Prasanta Kumar Ghosh and his team decode the intricacies of human speech
Gone are the days when electrical engineering just meant long trails of wires and beeping machines. In the age of Siri and Alexa, the field has grown to encompass diverse domains. One such area of research is the study of human speech. Researchers working in this area collect, process and interpret not just sound, but also other cues from a speaker. This has been the focus of the SPIRE lab at the Department of Electrical Engineering (EE).

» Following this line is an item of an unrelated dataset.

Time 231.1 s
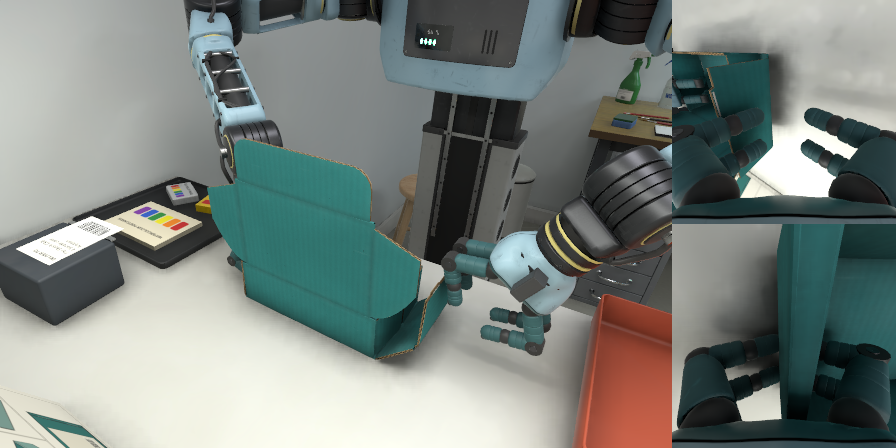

Headed by Prasanta Kumar Ghosh, Associate Professor, the lab is keenly interested in the orchestra of organs that generate the majority of sounds in our body – the respiratory and the vocal systems. These organs not only enable us to speak, but the sounds and cues from them also contain tremendous information about their health. Combine these vocal signals with facial expressions and body movements when we talk, and the result is a rich set of data that allows scientists to ask and answer some challenging research questions.
One of the challenges in speech research is evaluating one’s English pronunciation, particularly when the speaker is from India, a country with a diversity of languages. For example, as Prasanta points out, a Gujarati and Kannadiga speaking the same English sentence will sound different. “This is because of the influence of the accent of their mother tongues, and you can tell that I am a Bengali the same way,” he says. Since English is a must for most jobs, ideally the speaker should have a neutral accent so that customers can understand what they are saying. Often, some training is needed to reduce the influence of native language accents, he adds. “English Gyani”, a software tool being developed in the SPIRE lab, aims to do just that. Using automated speech recognition algorithms, it acts as a personalised tutor that provides interactive feedback to the user, based on their voice recordings.
Another major research focus is tracking the movements of body parts involved in articulating speech – the jaws, lips, teeth and tongue. For this, the researchers use a specialised device called the Electromagnetic Articulograph. Special sensors placed on these body parts record where and how they move during speech. This data can assist doctors to detect, diagnose and monitor several neurodegenerative disorders including Amyotrophic Lateral Sclerosis (ALS) and Parkinson’s Disease (PD), in which struggling to speak is a typical sign of disease progression. Towards this goal, they have recently launched an app called “Neurocompanion”, which enables the telemonitoring of patients using their voice recordings. This research is being conducted in collaboration with the National Institute of Mental Health and Neurosciences (NIMHANS), funded by the Department of Science and Technology, Government of India.
The SPIRE lab also collaborates with the All India Institute of Speech and Hearing (AIISH) at Mysore, in developing tools for several types of voice therapies. One goal is to quantify the extent of damage to the voice box, using data from high-speed videos of the vocal fold vibrations while a person speaks. Another is to develop a tool to help people with severely damaged or absent voice boxes, by converting their whisper-like speech into normal-sounding speech.
Prasanta’s interest in pursuing a career in this area was seeded when he was a Master’s student at IISc. “Here, I got a flavour for doing research for the first time. And the teachers were really great, in terms of not just teaching, but helping us to see beyond what was taught in class,” he says. In particular, TV Sreenivas from the Department of Electrical Communication Engineering and YV Venkatesh from EE at IISc inspired him greatly, he adds.
After IISc, brief stints as a researcher at Microsoft and IBM helped him choose academia over industry. “Everything else was great [in the industry], but what was lacking was the freedom to define my own research path. In a company, I can’t really create my own tree of research, with all of the branches that I’m interested in. I wanted to create a research environment where I can solve problems that are impactful for society,” he says.
Prasanta has also received recognition as a teacher, including the Centre for Excellence in Teaching award from the EE department at the University of Southern California (USC) where he did his PhD, and the Professor Priti Shankar Teaching Award from IISc in 2017. He believes that the goal of teaching should be to train students to develop the ability to weave new ideas out of the concepts that they are taught. His teaching strategies are strongly influenced by those of Bart Kosko, who taught him at USC. He also encourages his students to give talks at other institutions, or intern at companies to get a feel for the work culture there.
Prasanta strongly believes that to mature as a researcher, students should be involved in pursuing a variety of questions. “The depth and breadth of research … that’s important. While the breadth helps a student to gain and share knowledge across different problems, the depth helps him or her to dig deeper into their own research,” he says. For that purpose, he ensures that each student is involved part-time in other projects as well. This also helps build a social network within the lab; if a student is stuck on a particular topic, they are in touch with their colleagues through meetings for various other projects that they are involved in, and don’t feel isolated or depressed, Prasanta explains.
“Pre-pandemic, we went on a lot of lab outings – had lunch outside and did other activities together. That connects all of us as a family, and helps us to grow socially as well,” he says. “Otherwise, we will all become like robots.”